Los diferentes representantes de América Latina que acudieron estos días a Londres coincidieron en subrayar la necesidad de mejorar las conexiones aéreas, un elemento clave para facilitar el paso de un país a otro y las visitas intrarregionales dentro de un mismo Estado.
Londres, Inglaterra.- La tendencia al multidestino está de moda, tal y como ha quedado demostrado estos días en el World Travel Market (WTM) de Londres, y representa ya una oportunidad de negocio que América Latina puede ver pasar de largo por su política de visados.

El debate se encuentra encima de la mesa y países como Argentina, Brasil, Cuba, Ecuador y Venezuela han reconocido públicamente que existe la necesidad de definir una política regional conjunta en el sector turístico.

El problema para atraer al turista interesado en el multidestino radica en la exigencia de la inmensa mayoría de los países de que el visitante saque un visado diferente para cada uno de ellos, lo que hace más difícil -y menos atractiva- esta opción que en el caso de viajar a Europa, por ejemplo, donde existe libre circulación de personas.

La adopción de medidas que faciliten la llegada de turistas a varios países de América Latina con una sola visa "es una prioridad", reconoció en declaraciones a Efe la presidenta de la Empresa Brasileña de Promoción del Turismo (Embratur), Jeanine Pires, quien subrayó que ya existe "una agenda" que marca cómo ir avanzando hacia una mayor integración.

En esa misma dirección apuntó el asesor del Ministerio de Turismo uruguayo Benjamín Liberoff, quien insistió en la necesidad "de construir un vínculo regional a medio plazo", aunque admitió la dificultad del proceso.

El secretario de Turismo de Argentina, Enrique Meyer, también reconoció la importancia que puede suponer para la región conseguir la visa única y se mostró convencido de que "se acabará consiguiendo en unos años".

"¿Cuánto tardó Europa en unirse? ¿Veinte, treinta años?", recordó Meyer para destacar que este tipo de alianzas entre diferentes naciones llevan su tiempo.

Muestra de la disparidad entre unos y otros en esta materia es que cada país toma sus propias medidas, con ejemplos como el de Ecuador, que directamente ha suprimido la visa para turistas, o el de Venezuela, que ha tomado la misma decisión, pero sólo para el visitante europeo.

Un ejemplo a seguir podría ser el llamado "CA4", un acuerdo firmado por Nicaragua, Honduras, Guatemala y El Salvador por el que se permite al visitante la libre circulación entre todos ellos como si fueran un único país.

"Para nosotros ya no es un problema lo del multidestino. Creemos que el CA4 es un ejemplo en ese sentido y ojalá que acabe extendiéndose a toda Centroamérica", explicó a Efe el director de promoción y mercado del Instituto Nicaragüense de Turismo (Intur), Julio Videa.

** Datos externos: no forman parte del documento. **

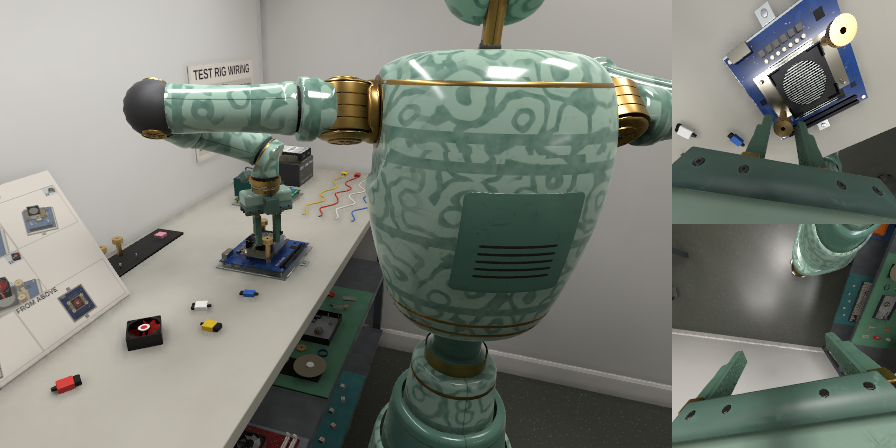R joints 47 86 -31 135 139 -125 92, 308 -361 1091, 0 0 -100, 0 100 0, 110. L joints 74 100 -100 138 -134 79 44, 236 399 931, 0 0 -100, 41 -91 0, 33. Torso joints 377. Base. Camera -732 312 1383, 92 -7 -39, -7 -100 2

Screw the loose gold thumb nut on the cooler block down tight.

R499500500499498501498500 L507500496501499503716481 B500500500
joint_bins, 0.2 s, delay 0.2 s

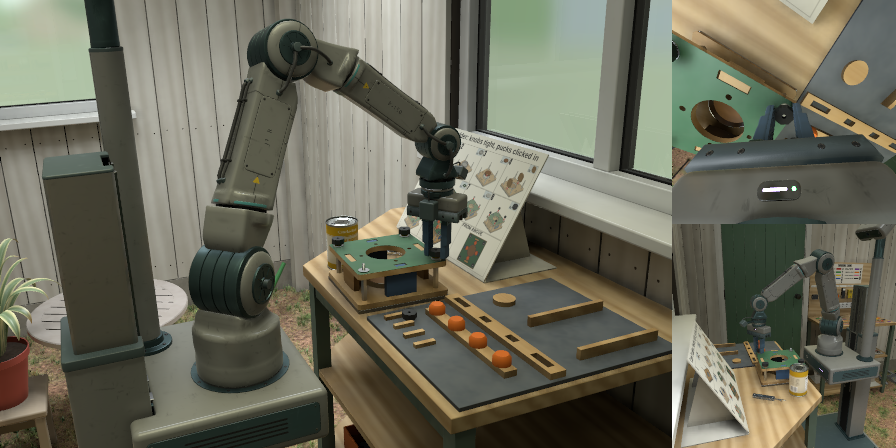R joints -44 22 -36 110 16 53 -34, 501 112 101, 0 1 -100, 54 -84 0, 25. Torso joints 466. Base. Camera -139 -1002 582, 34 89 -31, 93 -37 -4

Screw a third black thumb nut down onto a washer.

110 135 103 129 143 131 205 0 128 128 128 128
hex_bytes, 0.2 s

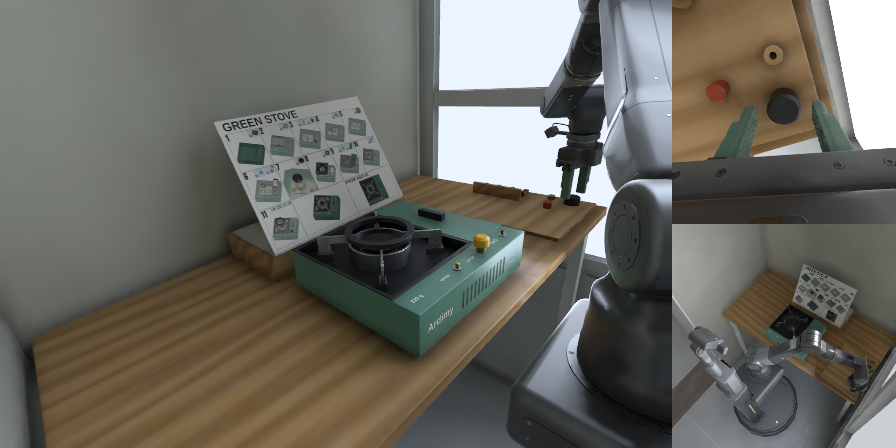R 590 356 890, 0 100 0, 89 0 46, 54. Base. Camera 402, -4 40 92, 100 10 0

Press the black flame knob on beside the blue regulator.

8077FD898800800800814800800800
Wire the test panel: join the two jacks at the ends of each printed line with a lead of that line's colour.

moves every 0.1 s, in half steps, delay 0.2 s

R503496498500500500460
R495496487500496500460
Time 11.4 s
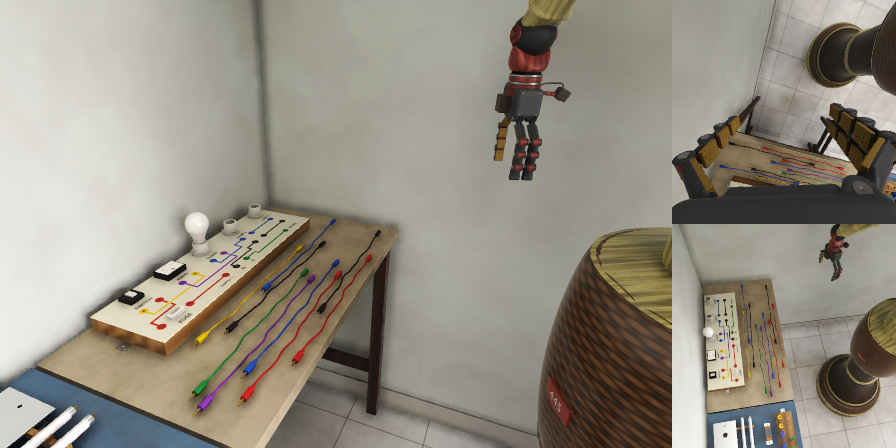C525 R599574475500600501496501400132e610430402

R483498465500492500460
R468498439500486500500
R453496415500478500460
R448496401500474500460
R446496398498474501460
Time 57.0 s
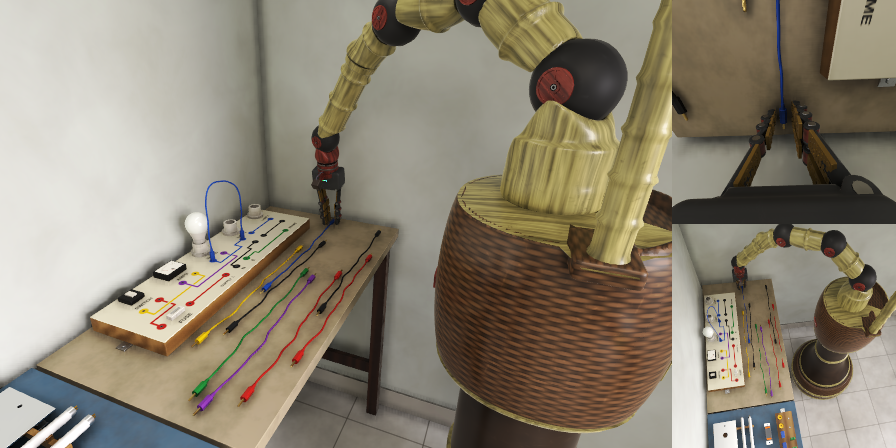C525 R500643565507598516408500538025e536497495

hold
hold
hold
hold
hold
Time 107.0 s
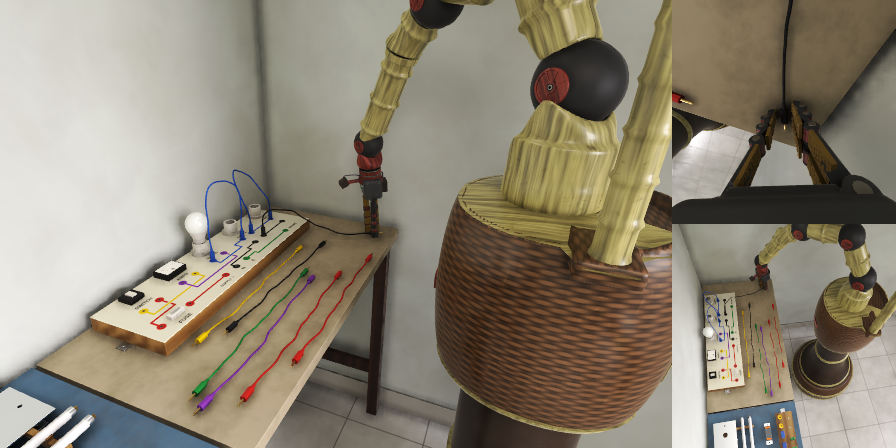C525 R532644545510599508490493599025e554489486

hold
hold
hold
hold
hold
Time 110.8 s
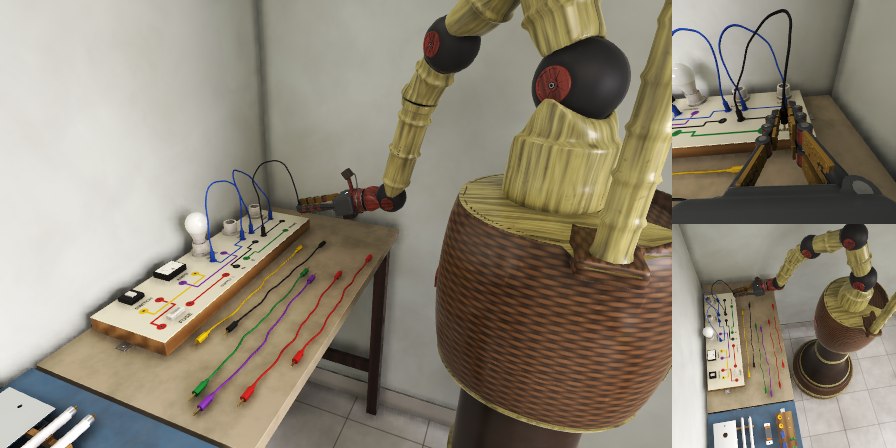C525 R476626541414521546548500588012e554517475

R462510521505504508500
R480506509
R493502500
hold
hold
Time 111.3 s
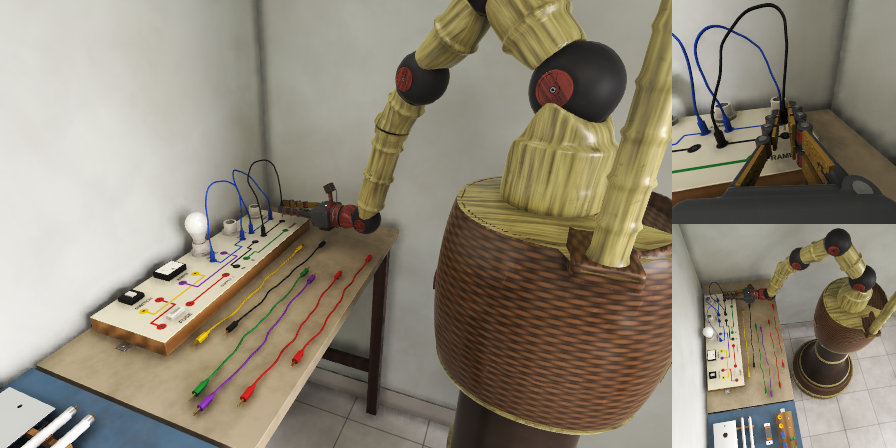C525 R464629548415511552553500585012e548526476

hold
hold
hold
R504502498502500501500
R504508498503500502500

Uno de los ausentes en este pacto centroamericano es Costa Rica, quien presentó un expositor independiente en la WTM.

"Es verdad que el multidestino es una tendencia, pero más en el turista europeo que en el asiático, ya que este último suele tener una estancia media inferior", admitió María Amelia Revelo, del Instituto Costarricense de Turismo, quien, sin embargo, no se pronunció sobre la ausencia en el CA4 de su país al tratarse "de un tema más político" que turístico.

Los diferentes representantes de América Latina que acudieron estos días a Londres coincidieron en subrayar la necesidad de mejorar las conexiones aéreas, un elemento clave para facilitar el paso de un país a otro y las visitas intrarregionales dentro de un mismo Estado.

Precisamente el martes se presentó en la capital británica la nueva terminal del aeropuerto de Carrasco, a las afueras de Montevideo, una infraestructura que se espera que sea clave tanto para este país como para los de su entorno y que ha supuesto una inversión de 165 millones de dólares (unos 110 millones de euros).

Latinoamérica ha contado con cerca de dos centenares de expositores en la WTM, una de las ferias del sector más importantes del año -junto con Berlín y Madrid- en donde ha promocionado su imagen ante tour-operadores de todo el mundo.

En esta estrategia de promoción no ha faltado cierta dosis de folclore, y por la zona de América Latina se han podido ver espectáculos musicales brasileños, indígenas ecuatorianos vestidos con trajes tradicionales o los típicos mariachis mexicanos.

A la cita han faltado Paraguay y Colombia, una ausencia la de este último país que ha sorprendido a algunos miembros del sector, y que, según el director de Proexport en Londres, Juan Guillermo Pérez, se debió a una cuestión de estrategia y de recursos: "O se va a la feria o se hace campaña directa con los operadores, se preparan viajes para la prensa, se invierte en publicidad...".

"El turismo internacional es algo muy nuevo para nosotros, pero espero que el año que viene ya estemos presentes en la WTM", añadió.